Professores de Bom Jesus da Selva no Maranhão são suspeitos de se candidatarem só para tirar licença

Pelo menos 95 servidores tiraram licença remunerada de seus cargos para se candidatar a vereador em 2020 e não obtiveram um voto sequer. Ou seja, nem eles mesmos votaram em suas candidaturas no pleito municipal. Por lei, funcionários públicos precisam se afastar do serviço quando decidem disputar uma eleição e têm direito de continuar recebendo seus salários enquanto fazem campanha.

Para investigadores públicos, o fato de servidores licenciados terem obtido zero votos aponta que eles provavelmente foram “candidatos fictícios”. Se candidataram apenas para, na verdade, gozar de um descanso remunerado durante o período eleitoral ou para apoiar candidaturas de aliados em suas cidades.

“É difícil acreditar que um servidor que se candidatou e que sequer votou nele mesmo estava realmente levando sua candidatura a sério”, afirmou o promotor Leonardo Dumke Busatto, do MP-PR (Ministério Público do Paraná), que investiga esse tipo de fraudes no estado.

No Paraná, pelo menos três servidores que se candidataram a vereador, em três cidades diferentes, tiveram zero votos.

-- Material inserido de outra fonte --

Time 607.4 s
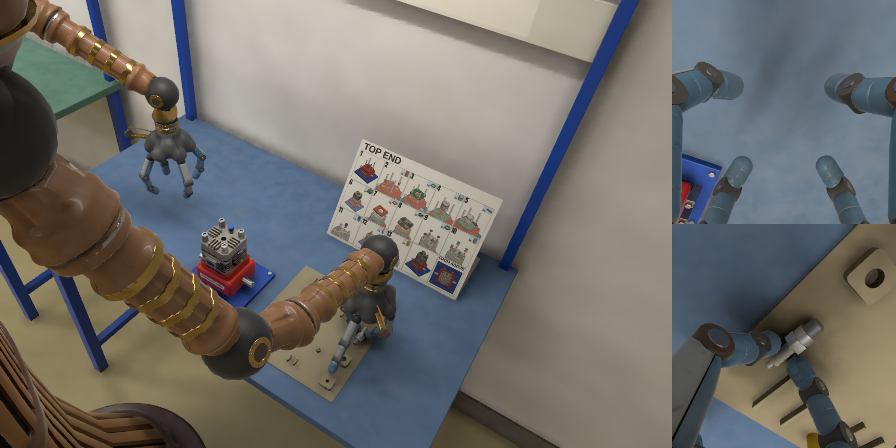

De acordo com levantamento realizado pelo UOL, 85 municípios brasileiros, de 19 estados, tiveram ao menos um servidor candidato a vereador com zero votos.

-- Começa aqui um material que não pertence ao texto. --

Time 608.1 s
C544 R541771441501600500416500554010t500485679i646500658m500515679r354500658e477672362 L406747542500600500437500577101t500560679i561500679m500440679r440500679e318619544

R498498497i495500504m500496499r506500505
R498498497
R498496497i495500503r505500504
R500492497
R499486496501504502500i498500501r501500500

Professores têm candidatura suspeita no Maranhão

Em Bom Jesus das Selvas (MA), foram três os servidores municipais que se licenciaram para se candidatar a vereador e não votaram em si. Todos eram filiados ao PRTB. Dois eram professores. Um deles é Gildasio Soares, 38 anos.

Gildasio se filiou ao PRTB em 2015, mas disputou sua primeira eleição em 2020. Ele é professor concursado da Prefeitura de Bom Jesus e recebe um pagamento bruto mensal de mais de R$ 5 mil. Em setembro, ele se licenciou do trabalho, mas manteve salário.

Gildasio não investiu nenhum real em sua campanha, segundo dados que ele enviou à Justiça Eleitoral. Em seu perfil no Facebook, ele pediu votos a outro candidato a vereador da cidade, de outro partido, e fez propaganda para uma candidata a prefeita derrotada na eleição. Ele obteve zero votos. O UOL procurou o professor e seu partido três vezes desde o último dia 16. Nem ele nem a legenda responderam à reportagem.

A Prefeitura de Bom Jesus informou que as candidaturas de pelo menos 13 servidores municipais, incluindo Gildasio, levantaram suspeitas. O município informou que já encaminhou dados sobre os servidores candidatos ao MP-MA (Ministério Público do Maranhão). Procurado, o MP-MA não se pronunciou sobre eventuais medidas tomadas para apuração do caso.